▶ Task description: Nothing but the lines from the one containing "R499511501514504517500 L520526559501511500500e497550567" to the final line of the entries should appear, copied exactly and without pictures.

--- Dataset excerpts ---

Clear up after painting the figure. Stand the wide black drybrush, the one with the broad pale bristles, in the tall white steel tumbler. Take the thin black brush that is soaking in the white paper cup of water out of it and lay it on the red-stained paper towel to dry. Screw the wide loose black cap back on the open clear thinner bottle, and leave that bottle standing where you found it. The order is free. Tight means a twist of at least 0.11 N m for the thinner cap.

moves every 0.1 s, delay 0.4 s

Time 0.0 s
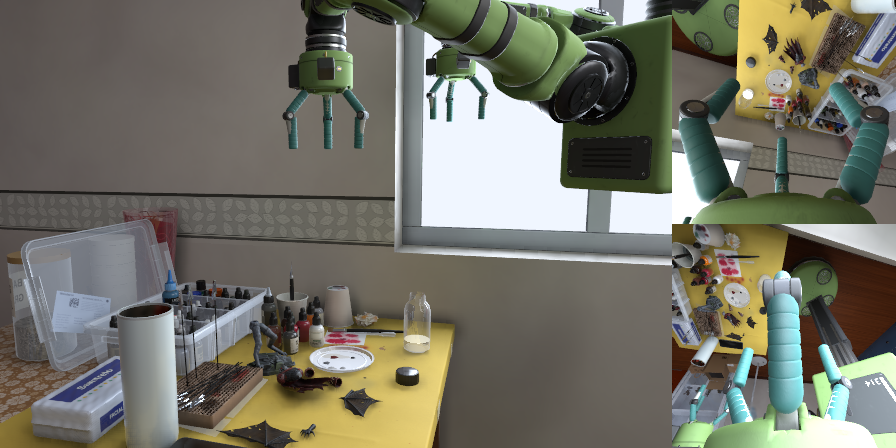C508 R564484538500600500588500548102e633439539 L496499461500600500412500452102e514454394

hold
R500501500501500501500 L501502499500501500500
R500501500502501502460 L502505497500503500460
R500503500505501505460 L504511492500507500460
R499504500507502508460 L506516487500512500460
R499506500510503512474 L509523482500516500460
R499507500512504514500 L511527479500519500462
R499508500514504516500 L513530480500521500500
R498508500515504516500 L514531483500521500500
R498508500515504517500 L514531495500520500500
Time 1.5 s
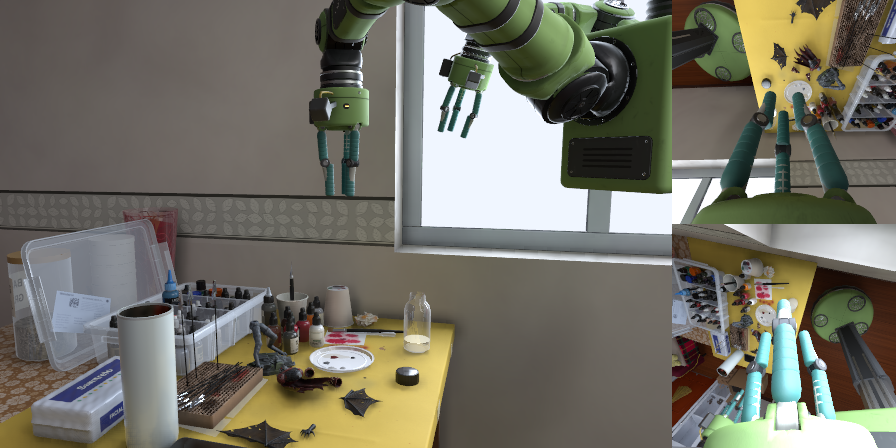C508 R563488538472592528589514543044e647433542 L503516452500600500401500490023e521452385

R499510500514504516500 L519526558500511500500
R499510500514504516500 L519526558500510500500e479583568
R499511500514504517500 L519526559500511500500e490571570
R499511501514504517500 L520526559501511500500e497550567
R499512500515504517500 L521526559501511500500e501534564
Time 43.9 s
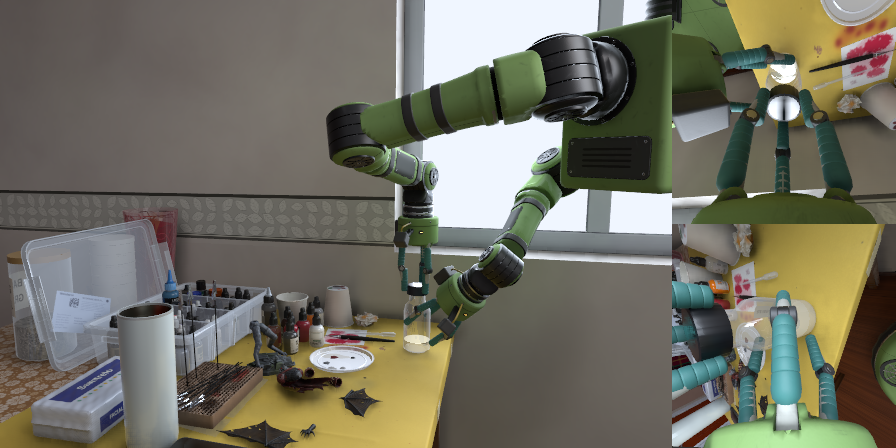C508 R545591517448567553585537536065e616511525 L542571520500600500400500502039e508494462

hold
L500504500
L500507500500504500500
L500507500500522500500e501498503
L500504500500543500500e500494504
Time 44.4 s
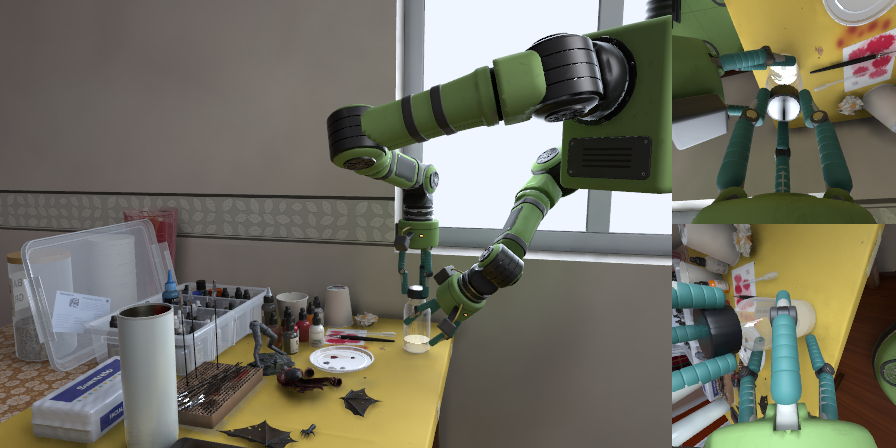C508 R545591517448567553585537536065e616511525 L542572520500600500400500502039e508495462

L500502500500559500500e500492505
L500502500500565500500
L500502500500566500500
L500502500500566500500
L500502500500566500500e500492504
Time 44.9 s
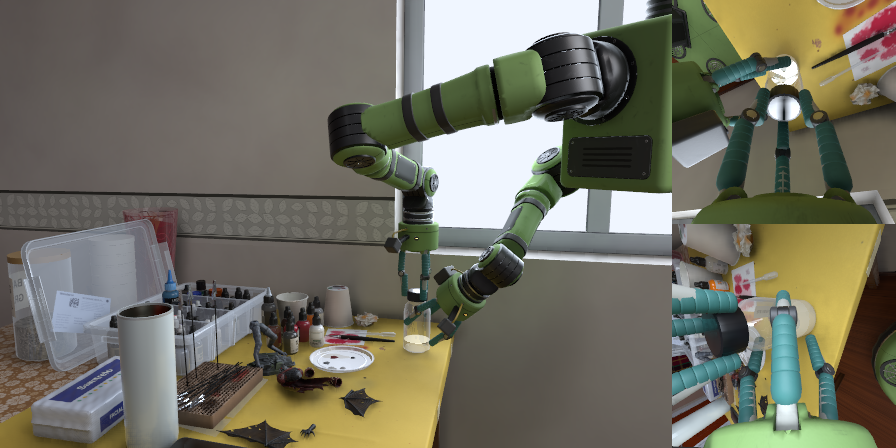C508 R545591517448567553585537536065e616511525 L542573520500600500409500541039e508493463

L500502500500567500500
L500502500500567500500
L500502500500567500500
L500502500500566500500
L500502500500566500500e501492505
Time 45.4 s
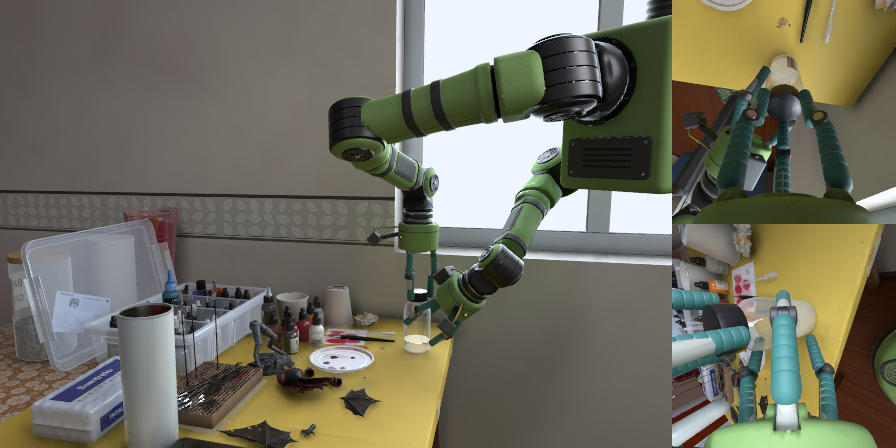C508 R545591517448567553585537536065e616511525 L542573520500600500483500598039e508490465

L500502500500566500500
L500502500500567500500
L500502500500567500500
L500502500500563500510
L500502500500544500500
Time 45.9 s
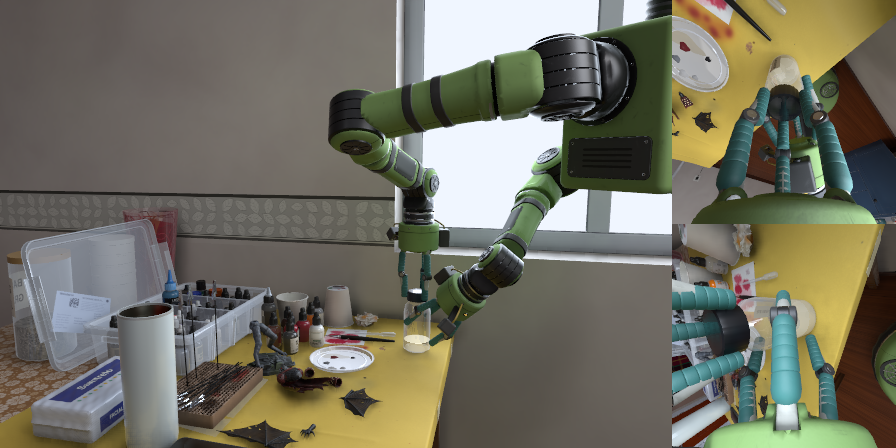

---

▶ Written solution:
R499511501514504517500 L520526559501511500500e497550567
R499512500515504517500 L521526559501511500500e501534564
Time 43.9 s
C508 R545591517448567553585537536065e616511525 L542571520500600500400500502039e508494462

hold
L500504500
L500507500500504500500
L500507500500522500500e501498503
L500504500500543500500e500494504
Time 44.4 s
C508 R545591517448567553585537536065e616511525 L542572520500600500400500502039e508495462

L500502500500559500500e500492505
L500502500500565500500
L500502500500566500500
L500502500500566500500
L500502500500566500500e500492504
Time 44.9 s
C508 R545591517448567553585537536065e616511525 L542573520500600500409500541039e508493463

L500502500500567500500
L500502500500567500500
L500502500500567500500
L500502500500566500500
L500502500500566500500e501492505
Time 45.4 s
C508 R545591517448567553585537536065e616511525 L542573520500600500483500598039e508490465

L500502500500566500500
L500502500500567500500
L500502500500567500500
L500502500500563500510
L500502500500544500500
Time 45.9 s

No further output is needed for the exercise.